Annaliese and Papa K. under my "Manager" tent.
A shy turkey egg vendor.
Kids waiting to be whisked around on the cow train.
At the very least, Annaliese had a good time roaming the town, petting kittens, scarfiing down homemade ice cream, and playing horseshoes with her papa.
Sadly, the headlining band and the fireworks got relocated/kiboshed. As I write this, more sheets of rain are pouring down. Everyone pretty much packed up around 5 and went home as yet more severe weather blew east and into the valley.
The band (non-refundable and all) will be playing at the local tavern, which is great except this is Mississippi, where people smoke, and my kid is pretty fried anyhow. The fireworks will be for another night.
And while it would have been great to have the whole day work out as planned, at least we got 8-ish to 5. At least there were kittens, and crawfish in bags, and sack races and ice cream sandwiches and an afternoon of music.
As for the Farmers' Market... unlike the Festival, we don't get just one shot. So we'll be doing it all over again next Saturday.
It's been a pleasant couple of days here. K. and I going to bed at the same time; a lunch date at Whole Foods post-midwife-visit; me mowing while K. painted trim and a small bonfire consumed about 1/1000 of the scrap wood littering our backyard.
Shoot, I even made a damn good chicken soup with orzo.
I haven't taken a single snap though, but I will tomorrow. Tomorrow is this.
Wish us luck. I am really, really excited. And it's going to be super fun to watch my little girl run around on her own two feet, when last year she was a wee little baby whom I had to nurse periodically in Wilbur's truck.
This weekend is the first farmers' market of the season. It's going along with a big festival our Main Street Assoication puts on; all very exciting.
In contrast to last year, when the market was brandnew, I already have 7 confirmed vendors for Saturday's market. Considering that produce has yet to really start coming in, considering that last year's first market only had 3 and one was me.... I am really, really pleased.

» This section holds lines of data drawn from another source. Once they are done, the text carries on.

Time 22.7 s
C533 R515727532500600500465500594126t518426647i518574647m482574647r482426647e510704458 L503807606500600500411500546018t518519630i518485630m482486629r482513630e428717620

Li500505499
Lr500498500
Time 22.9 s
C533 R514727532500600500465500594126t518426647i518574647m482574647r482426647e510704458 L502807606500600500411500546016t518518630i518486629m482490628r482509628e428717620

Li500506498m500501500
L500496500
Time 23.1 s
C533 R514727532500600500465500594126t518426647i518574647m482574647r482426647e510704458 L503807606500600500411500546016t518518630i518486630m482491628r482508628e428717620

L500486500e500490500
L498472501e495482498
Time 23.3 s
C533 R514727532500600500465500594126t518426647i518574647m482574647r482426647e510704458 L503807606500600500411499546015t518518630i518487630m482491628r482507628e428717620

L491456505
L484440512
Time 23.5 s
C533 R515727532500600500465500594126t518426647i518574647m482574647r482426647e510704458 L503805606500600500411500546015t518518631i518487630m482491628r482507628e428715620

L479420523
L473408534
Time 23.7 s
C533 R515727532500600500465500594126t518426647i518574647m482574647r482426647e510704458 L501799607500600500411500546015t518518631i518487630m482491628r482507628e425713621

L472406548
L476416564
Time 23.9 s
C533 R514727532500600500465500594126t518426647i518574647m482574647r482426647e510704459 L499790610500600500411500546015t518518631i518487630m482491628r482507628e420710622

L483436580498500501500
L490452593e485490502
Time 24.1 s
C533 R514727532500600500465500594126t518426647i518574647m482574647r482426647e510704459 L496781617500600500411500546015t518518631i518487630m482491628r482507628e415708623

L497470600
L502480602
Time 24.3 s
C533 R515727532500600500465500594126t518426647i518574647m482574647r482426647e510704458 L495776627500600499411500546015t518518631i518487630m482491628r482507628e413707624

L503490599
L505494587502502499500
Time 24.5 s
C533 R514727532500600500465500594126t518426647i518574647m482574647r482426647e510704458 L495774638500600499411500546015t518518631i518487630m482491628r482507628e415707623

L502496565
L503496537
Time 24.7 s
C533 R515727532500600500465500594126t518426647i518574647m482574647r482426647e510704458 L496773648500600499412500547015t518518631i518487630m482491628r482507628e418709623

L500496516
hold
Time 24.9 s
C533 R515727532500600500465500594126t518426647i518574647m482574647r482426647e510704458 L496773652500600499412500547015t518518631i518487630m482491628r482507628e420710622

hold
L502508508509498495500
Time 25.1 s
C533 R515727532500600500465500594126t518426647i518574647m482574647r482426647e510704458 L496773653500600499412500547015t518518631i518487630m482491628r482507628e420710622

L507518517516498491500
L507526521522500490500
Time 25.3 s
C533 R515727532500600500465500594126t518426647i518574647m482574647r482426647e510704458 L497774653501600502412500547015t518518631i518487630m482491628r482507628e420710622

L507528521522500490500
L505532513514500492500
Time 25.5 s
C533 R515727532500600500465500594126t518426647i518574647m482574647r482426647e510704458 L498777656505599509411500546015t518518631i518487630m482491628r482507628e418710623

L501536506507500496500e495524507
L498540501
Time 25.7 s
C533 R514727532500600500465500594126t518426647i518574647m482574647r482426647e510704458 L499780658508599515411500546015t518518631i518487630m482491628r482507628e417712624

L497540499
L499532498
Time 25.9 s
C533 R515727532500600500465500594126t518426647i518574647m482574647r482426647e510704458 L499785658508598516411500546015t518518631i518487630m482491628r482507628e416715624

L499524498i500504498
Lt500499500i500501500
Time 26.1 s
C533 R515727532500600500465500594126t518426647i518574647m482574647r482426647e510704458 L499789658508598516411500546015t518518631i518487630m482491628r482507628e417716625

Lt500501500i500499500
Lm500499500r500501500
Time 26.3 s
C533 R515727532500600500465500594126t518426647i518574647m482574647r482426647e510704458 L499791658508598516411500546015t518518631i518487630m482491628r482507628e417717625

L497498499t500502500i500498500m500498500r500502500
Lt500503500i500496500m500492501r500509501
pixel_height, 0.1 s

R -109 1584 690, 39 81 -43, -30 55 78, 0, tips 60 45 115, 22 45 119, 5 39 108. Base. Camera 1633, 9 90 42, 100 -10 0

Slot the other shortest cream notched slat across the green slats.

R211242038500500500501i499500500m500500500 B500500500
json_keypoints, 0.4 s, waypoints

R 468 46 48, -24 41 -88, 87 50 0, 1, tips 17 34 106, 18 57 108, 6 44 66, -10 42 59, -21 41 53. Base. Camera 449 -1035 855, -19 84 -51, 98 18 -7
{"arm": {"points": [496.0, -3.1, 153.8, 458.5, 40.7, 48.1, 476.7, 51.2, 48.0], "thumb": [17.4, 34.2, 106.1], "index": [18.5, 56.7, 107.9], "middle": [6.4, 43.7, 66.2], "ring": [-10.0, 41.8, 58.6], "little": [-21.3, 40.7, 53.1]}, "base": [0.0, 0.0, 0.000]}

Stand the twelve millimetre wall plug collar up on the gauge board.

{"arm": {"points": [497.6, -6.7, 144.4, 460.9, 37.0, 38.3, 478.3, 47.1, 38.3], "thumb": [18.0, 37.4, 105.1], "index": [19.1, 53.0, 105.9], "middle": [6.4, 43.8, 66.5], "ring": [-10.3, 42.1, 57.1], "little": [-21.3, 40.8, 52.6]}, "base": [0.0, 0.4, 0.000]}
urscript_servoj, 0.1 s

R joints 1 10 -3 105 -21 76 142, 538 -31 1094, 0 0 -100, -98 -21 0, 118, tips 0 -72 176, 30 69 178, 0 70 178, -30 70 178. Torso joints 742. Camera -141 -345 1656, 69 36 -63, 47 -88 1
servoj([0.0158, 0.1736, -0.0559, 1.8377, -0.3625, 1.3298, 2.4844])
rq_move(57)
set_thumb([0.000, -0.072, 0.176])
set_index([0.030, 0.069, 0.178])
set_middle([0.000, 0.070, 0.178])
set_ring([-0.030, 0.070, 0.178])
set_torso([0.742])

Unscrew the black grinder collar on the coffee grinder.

I get a lot of satisfaction out of running the FM. I don't know why. But it's far and away the favorite thing that I do for this town, even though I'm involved in some pretty cool stuff, like the Movies on Main a bunch of us put on under the association's name (and on its dime).
I won't, however, be trying to sell stuff myself this year. Somehow I think that the combination of bigger market + more infrastructure + newborn = no time to rise at 4 and bake baguettes for $20.
See? I let things slide :)
A fellow preggers lady emailed me this am at 5:45. Like me, she is having #2; like me, she has a little girl.
Big difference is she went in for her planned c-section at 6 or so and by 9:30am, a fellow friend had emailed to say that B. was safe and sound with a baby boy, 7lbs 7ozs.
As labor becomes more and more of a nightly possibility, I admit to some envy. How.. clean, how civilized, to be able to Blackberry on your way to the hospital, to be able to plan and organize and delegate.
In stark contrast: I don't know when (now? In early June? C'est possible...). I don't know what time of day, or what day; whether Annaliese will be at play school, at home, or asleep. I don't know how long it will take or how much it will hurt.
All I do know is that in planning a natural home birth, I am setting up my support systems (midwives, K., a friend to come over and watch Annaliese if need be) so that I can be fully available to birth this new baby. And that's about all I have control over.
I'm a planner. An organizer. A delegator (just ask K.). So this when-it-happens, it-happens approach doesn't come all that easily.
And as I waddle around town, wondering how many markets I'll be around for before maternity leave, I'm not sure why I pick this way, except I have a basic distrust of gadgetry, choosing french presses over coffee pots and knives over food processors.
Wouldn't it be nice to be more CLEARLY right sometimes?